La 24 Ore non è andata nel migliore dei modi per Peugeot,
ma Le Mans è una sfida complicatissima,
per tutti… a partire dalla nostra 308 SW Hybrid

Non è mancato molto a Peugeot per portare a casa un bel risultato alla 24 Ore di Le Mans 2023.
Nell’edizione del centenario (e del trentennale della vittoria del 1993) le 9X8 della Casa del Leone hanno lottato per il podio e legittimamente mantenuto il comando per ampi tratti, prima che Gustavo Menezes finisse nelle barriere. Da lì, tutto si è complicato, tra problemi tecnici che purtroppo alla 24 ore sono ricorrenti. Alla fine, entrambe le vetture sono riuscite nell’impresa di completare la corsa ma lontane dal podio.

Le Mans non è una manifestazione unica e probante solo per le auto che si contendono la vittoria. L’evento inizia oltre una settimana prima, con le verifiche tecniche in Place de la Republique seguite dai test collettivi, ma anche solo arrivare alla Sarthe è impresa tosta.

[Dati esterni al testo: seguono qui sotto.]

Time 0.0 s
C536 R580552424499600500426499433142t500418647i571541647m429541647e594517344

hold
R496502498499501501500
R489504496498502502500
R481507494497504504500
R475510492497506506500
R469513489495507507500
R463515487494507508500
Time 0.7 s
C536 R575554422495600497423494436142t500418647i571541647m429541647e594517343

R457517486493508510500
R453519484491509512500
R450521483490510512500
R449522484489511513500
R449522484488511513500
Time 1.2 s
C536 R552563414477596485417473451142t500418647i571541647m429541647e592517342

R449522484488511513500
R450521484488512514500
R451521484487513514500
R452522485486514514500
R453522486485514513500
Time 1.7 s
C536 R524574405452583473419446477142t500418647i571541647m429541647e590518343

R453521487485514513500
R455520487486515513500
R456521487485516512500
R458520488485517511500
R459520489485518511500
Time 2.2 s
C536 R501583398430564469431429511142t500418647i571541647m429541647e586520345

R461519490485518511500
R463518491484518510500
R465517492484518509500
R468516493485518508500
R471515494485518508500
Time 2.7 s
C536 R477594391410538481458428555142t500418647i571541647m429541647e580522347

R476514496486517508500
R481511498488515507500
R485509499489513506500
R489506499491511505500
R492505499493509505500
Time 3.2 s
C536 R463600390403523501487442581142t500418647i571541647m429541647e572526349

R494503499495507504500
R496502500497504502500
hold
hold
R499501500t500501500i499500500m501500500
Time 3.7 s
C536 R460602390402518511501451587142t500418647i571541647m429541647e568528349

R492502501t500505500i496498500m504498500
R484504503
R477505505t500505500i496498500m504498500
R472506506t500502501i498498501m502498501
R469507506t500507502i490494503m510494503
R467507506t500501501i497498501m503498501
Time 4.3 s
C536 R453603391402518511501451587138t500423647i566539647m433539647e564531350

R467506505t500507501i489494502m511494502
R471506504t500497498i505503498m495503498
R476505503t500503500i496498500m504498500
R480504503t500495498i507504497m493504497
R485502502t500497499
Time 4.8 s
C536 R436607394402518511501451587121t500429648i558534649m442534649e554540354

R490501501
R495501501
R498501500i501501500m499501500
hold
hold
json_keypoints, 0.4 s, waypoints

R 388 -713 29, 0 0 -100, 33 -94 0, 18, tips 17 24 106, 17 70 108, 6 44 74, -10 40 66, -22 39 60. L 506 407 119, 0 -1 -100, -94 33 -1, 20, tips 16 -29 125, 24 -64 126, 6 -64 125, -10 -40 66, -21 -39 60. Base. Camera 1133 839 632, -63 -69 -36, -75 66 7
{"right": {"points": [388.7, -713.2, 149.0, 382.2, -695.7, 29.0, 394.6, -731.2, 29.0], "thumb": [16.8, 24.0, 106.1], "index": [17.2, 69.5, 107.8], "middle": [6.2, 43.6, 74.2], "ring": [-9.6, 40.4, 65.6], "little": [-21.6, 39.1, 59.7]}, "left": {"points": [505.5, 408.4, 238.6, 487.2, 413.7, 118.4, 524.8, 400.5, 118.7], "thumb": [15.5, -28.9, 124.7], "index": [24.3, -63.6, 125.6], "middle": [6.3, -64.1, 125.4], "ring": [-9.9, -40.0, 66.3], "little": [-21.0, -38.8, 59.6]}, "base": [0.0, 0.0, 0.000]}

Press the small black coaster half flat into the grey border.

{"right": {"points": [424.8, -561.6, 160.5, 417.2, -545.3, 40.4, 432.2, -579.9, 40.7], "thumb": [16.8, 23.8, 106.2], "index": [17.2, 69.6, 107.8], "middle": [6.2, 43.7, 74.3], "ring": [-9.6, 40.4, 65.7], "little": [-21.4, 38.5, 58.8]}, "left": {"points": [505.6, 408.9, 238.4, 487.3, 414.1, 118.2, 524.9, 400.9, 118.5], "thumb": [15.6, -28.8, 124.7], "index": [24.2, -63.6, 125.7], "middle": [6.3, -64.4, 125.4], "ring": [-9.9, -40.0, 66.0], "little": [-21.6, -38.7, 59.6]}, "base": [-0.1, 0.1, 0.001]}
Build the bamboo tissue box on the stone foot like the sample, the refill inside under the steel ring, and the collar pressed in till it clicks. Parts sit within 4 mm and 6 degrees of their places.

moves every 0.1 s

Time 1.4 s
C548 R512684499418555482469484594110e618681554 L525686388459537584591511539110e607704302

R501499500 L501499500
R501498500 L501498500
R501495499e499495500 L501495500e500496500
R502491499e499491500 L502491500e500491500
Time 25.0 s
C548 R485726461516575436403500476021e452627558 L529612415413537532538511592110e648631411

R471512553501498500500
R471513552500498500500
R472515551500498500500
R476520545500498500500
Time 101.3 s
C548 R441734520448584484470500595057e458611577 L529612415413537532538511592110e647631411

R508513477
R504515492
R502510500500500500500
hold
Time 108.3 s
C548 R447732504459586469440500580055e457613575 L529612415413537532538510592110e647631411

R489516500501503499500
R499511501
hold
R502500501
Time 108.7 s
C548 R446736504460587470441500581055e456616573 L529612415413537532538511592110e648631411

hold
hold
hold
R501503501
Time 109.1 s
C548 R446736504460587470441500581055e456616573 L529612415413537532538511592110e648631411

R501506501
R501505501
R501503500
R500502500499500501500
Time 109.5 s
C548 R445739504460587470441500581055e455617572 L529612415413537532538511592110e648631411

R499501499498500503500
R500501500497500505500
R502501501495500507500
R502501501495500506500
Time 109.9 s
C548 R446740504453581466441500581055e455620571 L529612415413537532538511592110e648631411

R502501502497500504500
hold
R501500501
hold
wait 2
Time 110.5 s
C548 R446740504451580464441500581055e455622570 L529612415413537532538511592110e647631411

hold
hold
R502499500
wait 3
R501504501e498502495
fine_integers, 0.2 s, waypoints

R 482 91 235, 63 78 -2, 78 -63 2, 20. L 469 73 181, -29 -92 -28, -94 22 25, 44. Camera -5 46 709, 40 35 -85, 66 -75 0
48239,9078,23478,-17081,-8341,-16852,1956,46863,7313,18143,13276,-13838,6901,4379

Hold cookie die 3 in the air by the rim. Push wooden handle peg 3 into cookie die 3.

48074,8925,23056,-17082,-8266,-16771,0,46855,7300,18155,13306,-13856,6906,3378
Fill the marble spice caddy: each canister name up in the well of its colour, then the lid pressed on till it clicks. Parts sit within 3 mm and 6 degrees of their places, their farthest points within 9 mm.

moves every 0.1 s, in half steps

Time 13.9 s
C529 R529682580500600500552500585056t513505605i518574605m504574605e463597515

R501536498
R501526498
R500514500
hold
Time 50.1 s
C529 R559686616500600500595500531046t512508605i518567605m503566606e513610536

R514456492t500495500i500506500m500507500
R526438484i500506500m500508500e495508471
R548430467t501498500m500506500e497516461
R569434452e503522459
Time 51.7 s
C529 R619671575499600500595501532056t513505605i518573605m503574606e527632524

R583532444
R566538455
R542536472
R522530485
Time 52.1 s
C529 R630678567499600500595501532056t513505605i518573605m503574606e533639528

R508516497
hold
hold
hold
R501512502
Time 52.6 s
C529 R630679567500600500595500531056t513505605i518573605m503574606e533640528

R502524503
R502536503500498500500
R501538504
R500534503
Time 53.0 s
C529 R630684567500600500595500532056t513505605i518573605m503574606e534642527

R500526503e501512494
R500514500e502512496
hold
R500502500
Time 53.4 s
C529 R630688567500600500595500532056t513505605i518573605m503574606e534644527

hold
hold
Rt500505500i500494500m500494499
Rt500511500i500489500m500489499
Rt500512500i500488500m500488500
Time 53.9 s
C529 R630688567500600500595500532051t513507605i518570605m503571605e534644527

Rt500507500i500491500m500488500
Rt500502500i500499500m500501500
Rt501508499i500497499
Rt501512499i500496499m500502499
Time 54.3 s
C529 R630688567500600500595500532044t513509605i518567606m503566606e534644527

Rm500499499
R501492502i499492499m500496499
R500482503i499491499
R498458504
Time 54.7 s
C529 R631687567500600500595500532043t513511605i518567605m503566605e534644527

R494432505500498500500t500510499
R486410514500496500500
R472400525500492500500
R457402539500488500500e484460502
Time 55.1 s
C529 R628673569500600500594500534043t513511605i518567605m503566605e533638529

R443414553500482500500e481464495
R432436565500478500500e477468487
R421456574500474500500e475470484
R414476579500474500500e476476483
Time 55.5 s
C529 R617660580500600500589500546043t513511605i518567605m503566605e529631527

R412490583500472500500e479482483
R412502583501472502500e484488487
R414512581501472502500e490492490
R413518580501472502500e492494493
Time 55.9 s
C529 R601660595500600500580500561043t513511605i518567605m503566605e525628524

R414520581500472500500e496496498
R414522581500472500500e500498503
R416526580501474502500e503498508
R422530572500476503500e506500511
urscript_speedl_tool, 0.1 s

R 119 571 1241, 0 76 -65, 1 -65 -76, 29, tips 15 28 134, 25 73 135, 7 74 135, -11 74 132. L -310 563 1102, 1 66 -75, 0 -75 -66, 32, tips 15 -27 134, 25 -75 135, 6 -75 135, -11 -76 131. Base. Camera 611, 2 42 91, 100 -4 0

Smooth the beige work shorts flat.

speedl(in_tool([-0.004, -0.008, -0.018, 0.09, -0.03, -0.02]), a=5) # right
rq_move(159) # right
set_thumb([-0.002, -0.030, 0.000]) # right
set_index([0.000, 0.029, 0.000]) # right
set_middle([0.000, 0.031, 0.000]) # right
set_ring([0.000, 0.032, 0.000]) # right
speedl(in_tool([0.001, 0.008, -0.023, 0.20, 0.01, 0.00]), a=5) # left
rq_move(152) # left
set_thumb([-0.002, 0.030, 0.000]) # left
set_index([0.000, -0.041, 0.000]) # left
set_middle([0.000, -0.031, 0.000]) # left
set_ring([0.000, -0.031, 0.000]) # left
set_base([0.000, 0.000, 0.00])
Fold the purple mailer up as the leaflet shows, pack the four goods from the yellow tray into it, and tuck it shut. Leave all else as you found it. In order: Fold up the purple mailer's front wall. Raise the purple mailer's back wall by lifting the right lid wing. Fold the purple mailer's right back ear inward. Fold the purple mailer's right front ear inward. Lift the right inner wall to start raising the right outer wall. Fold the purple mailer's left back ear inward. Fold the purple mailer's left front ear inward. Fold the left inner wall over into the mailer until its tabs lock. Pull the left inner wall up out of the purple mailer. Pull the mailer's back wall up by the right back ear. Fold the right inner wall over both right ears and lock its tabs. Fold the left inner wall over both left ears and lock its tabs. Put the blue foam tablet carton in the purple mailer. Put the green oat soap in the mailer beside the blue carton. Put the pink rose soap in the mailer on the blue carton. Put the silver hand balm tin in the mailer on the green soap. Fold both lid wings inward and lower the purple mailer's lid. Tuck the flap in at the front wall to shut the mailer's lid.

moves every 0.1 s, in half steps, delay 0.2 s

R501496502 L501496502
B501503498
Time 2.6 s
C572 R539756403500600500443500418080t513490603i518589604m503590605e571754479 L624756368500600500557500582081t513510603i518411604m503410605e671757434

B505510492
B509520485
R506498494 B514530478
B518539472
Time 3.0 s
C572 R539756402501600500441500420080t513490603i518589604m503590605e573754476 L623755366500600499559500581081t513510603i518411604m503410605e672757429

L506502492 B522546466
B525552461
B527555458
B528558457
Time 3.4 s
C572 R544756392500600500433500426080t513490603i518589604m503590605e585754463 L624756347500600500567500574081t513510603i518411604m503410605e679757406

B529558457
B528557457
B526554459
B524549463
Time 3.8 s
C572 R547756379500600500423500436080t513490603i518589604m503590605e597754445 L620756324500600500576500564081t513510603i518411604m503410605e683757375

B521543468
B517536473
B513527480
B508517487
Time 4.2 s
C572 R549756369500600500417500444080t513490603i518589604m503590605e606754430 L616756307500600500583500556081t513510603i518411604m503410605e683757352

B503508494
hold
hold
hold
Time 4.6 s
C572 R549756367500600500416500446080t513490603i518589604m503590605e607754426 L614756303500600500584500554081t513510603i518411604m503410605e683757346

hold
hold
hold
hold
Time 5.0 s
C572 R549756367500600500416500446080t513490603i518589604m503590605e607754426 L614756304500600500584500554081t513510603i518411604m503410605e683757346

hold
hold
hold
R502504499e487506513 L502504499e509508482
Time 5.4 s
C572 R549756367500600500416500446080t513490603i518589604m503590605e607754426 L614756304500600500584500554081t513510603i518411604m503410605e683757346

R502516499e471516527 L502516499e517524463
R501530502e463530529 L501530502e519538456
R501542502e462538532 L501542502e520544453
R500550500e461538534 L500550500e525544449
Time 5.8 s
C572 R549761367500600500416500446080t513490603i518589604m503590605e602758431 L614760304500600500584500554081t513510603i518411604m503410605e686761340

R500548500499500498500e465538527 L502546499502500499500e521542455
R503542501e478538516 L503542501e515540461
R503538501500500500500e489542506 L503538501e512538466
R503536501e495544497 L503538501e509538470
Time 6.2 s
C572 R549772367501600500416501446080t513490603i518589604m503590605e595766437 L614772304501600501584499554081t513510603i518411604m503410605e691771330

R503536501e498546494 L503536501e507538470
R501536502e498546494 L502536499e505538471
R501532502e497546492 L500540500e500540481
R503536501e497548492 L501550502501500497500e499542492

O si prende l’aereo, ma si deve atterrare a Parigi e fare altre due ore in auto, o si arriva dall’Italia attraverso tanta autostrada, il tunnel del Monte Bianco e le strade statali francesi. Abbiamo viaggiato quasi sempre in modalità ibrida, a “batteria vuota”… a quanto pare in Francia non sono messi tanto meglio con le colonnine di ricarica rispetto all’Italia.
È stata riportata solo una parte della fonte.